Ambulancedienst ZHZ ziet af van elektrische ambulance
Regio – Het verder testen van een volledig elektrische spoedambulance in de regio Zuid-Holland Zuid gaat voorlopig niet door. Deze week heeft de Ambulancedienst Zuid-Holland Zuid besloten om de bestelling van dit type voertuig stop te zetten. Directeur Hans Janssen legt uit: “Helaas is er onverwachts twijfel ontstaan over de topsnelheid die deze ambulance kan halen. Die snelheid lijkt niet genoeg om de hoogwaardige, veilige acute zorg te kunnen waarborgen. Een spoedambulance moet snel genoeg kunnen rijden.”

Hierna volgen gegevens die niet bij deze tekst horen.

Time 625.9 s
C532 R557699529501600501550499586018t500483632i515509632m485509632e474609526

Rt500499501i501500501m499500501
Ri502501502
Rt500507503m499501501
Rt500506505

Vorig jaar kondigde de ambulancedienst vol trots aan dat ze een elektrische ambulance wilden toevoegen aan hun vloot van twintig voertuigen. Janssen zegt: “We wilden zelf ervaren wat elektrisch rijden ons kan bieden met een volledig uitgeruste, zware ALS-ambulance. Dit zagen we als een volgende stap, vooral omdat we al met succes een elektrische, maar veel lichtere Rapid Responder en twee elektrische dienstwagens in gebruik hebben genomen. Die werken en presteren trouwens helemaal naar verwachting.”
Bestelling geannuleerd
Toch komt de volgende stap, ondanks de enthousiaste voorbereidingen, voorlopig niet. “We zouden het voertuig – dat nog grotendeels gebouwd moet worden – eventueel nog kunnen afnemen en anders inzetten, bijvoorbeeld voor niet-spoedeisend vervoer van patiënten op afspraak. Maar dat was niet de bedoeling van de pilot: het ging juist om ervaring opdoen met spoedvervoer en elektrisch rijden. Daarom hebben we besloten de bestelling te annuleren. Het snel kunnen bereiken en vervoeren van een patiënt in nood blijft altijd ons hoogste prioriteit.”
Teleurstellend
Tijdens de proef was er veel aandacht voor de actieradius. Bij de overgang naar elektrisch rijden is dat momenteel een belangrijk punt voor alle elektrische bedrijfswagens. “Dat het zou afhangen van de maximum snelheid, hadden we niet voorzien,” sluit Janssen af. “Het is teleurstellend, maar we hopen dat er snel een beter moment komt met meer zekerheden om alsnog elektrisch met spoed te gaan proefrijden. Tot die tijd blijven we ons richten op andere gebieden – zoals gebouwen, afval en medische spullen – om onze bedrijfsvoering zo groen en duurzaam mogelijk te maken.”